CONSIDERATO IN DIRITTO
 
4. Il ricorso è inammissibile.
 
Occorre rilevare che le questioni prospettate in ricorso sono state già risolte ed affrontate in una precedente decisione di questa Corte (Sez. III n.34629, 24 settembre 2010) opportunamente richiamata nel provvedimento impugnato ed i contenuti della quale sono stati riportati nella requisitoria scritta del Procuratore Generale.
 
5. Invero, si è osservato, in quell’occasione, che la proposizione di siffatte deduzioni denota la evidente carenza di interesse del ricorrente.
 
L’art. 568, comma 4 cod. proc. pen. stabilisce che, per proporre impugnazione, occorre avervi interesse e, nella richiamata decisione, si rilevava come detto interesse debba comunque essere concreto ed attuale.

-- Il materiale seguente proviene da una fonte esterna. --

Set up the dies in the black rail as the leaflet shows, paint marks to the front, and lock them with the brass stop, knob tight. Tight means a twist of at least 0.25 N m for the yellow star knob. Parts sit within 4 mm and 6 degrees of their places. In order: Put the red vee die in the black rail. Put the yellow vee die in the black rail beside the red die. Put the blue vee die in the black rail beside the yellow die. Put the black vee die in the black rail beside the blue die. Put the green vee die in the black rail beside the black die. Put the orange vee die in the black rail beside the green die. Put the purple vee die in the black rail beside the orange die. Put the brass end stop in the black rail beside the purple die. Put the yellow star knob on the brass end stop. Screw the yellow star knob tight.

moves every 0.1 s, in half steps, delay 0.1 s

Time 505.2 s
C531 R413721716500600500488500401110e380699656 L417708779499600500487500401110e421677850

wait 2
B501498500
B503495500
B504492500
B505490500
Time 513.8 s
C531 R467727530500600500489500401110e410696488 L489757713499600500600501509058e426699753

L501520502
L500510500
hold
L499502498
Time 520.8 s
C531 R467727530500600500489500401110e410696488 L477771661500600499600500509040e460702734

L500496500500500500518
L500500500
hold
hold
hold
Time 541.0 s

Successivamente, le Sezioni Unite penali hanno precisato che la nozione di interesse ad impugnare deve individuarsi «in una prospettiva utilitaristica, ossia nella finalità negativa, perseguita dal soggetto legittimato, di rimuovere una situazione di svantaggio processuale derivante da una decisione giudiziale, e in quella, positiva, del conseguimento di un’utilità, ossia di una decisione più vantaggiosa rispetto a quella oggetto del gravame, e che risulti logicamente coerente con il sistema normativo» (SS.UU. n. 6624, 17 febbraio 2012).
 
6. Ciò premesso, si rileva che, analogamente a quanto riscontrato nella sentenza 34629\2010 in precedenza menzionata, nel caso in esame la ricorrente non ha fornito alcuna prova del suo interesse ad impugnare, come era suo onere, trattandosi di un requisito di ammissibilità del gravame, omettendo qualsivoglia indicazione in tal senso, riguardante, ad esempio, la valutazione della economicità della procedura in concreto posta in essere, limitandosi a rilevare la illegittimità della scelta operata dal Pubblico Ministero procedente senza alcuna specifica considerazione sulle concrete conseguenze che questa potrebbe aver determinato nei suoi confronti.
 
Va inoltre rilevato che, al fine di confutare l’affermazione della Corte territoriale, secondo la quale l’ufficio di Procura non aveva inviato all’amministrazione comunale una delega in senso proprio, bensì una mera richiesta di collaborazione, la ricorrente sostiene che, al contrario, di vera e propria delega si tratterebbe, limitandosi ad aggiungere, a tale apodittica affermazione, un mero richiamo agli estremi del provvedimento del Pubblico Ministero, senza tuttavia allegarlo, sicché il ricorso appare in tal caso carente anche del necessario requisito dell’autosufficienza.
 
7. Occorre pertanto ribadire, in piena adesione a quanto già affermato nella più volte menzionata sentenza 34629\2010, la legittimità del provvedimento con il quale viene dal Pubblico Ministero affidato all’amministrazione comunale l’intervento demolitorio di un manufatto abusivo, in quanto integrante una mera richiesta di collaborazione e non una delega ad un organo terzo nell’esecuzione dell’ordine di demolizione che non comporta violazione degli artt. 61 e 62 del d.P.R. 30 maggio 2002, n. 115 e della relativa Convenzione ministeriale 15 dicembre 2005.
 
8. Del resto, come pure si è osservato, si tratta di situazione analoga a quella che si verifica nel caso in cui si richiede l’intervento delle strutture tecnico operative del Ministero della difesa ai sensi dell’art. 61 d.P.R. 115\2002.
 
9. Il ricorso, conseguentemente, deve essere dichiarato inammissibile e alla declaratoria di inammissibilità – non potendosi escludere che essa sia ascrivibile a colpa della ricorrente (Corte Cost. 7-13 giugno 2000, n. 186) – consegue l’onere delle spese del procedimento, nonché quello del versamento, in favore della Cassa delle ammende, della somma, equitativamente fissata, di euro 1.000,00
 
P.Q.M.
 
Dichiara inammissibile il ricorso e condanna il ricorrente al pagamento delle spese del procedimento e della somma di euro 1.000,00 alla Cassa delle ammende.